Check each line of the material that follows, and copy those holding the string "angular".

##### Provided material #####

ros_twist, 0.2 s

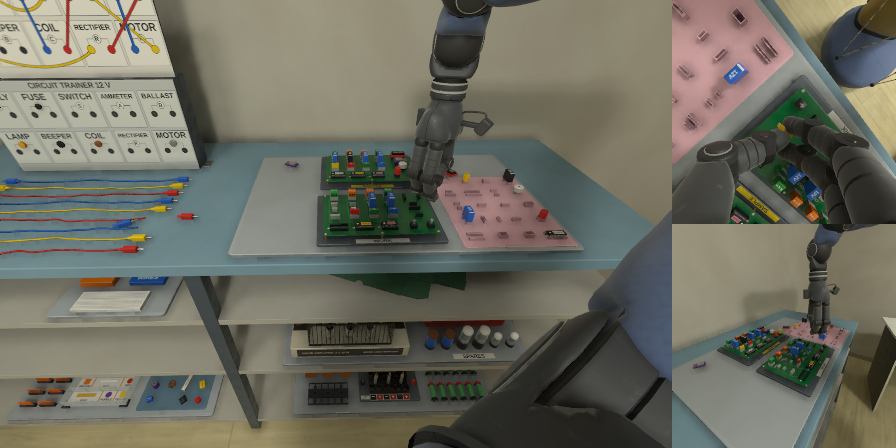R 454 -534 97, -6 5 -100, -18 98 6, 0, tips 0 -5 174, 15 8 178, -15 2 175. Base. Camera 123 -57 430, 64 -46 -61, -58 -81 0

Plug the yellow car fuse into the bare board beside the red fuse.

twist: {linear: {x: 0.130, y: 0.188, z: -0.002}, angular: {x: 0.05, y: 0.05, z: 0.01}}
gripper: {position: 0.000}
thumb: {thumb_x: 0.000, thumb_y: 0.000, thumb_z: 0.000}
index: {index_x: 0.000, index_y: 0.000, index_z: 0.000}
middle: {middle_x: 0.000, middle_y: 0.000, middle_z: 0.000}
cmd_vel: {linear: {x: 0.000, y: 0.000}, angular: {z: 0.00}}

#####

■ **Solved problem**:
twist: {linear: {x: 0.130, y: 0.188, z: -0.002}, angular: {x: 0.05, y: 0.05, z: 0.01}}
cmd_vel: {linear: {x: 0.000, y: 0.000}, angular: {z: 0.00}}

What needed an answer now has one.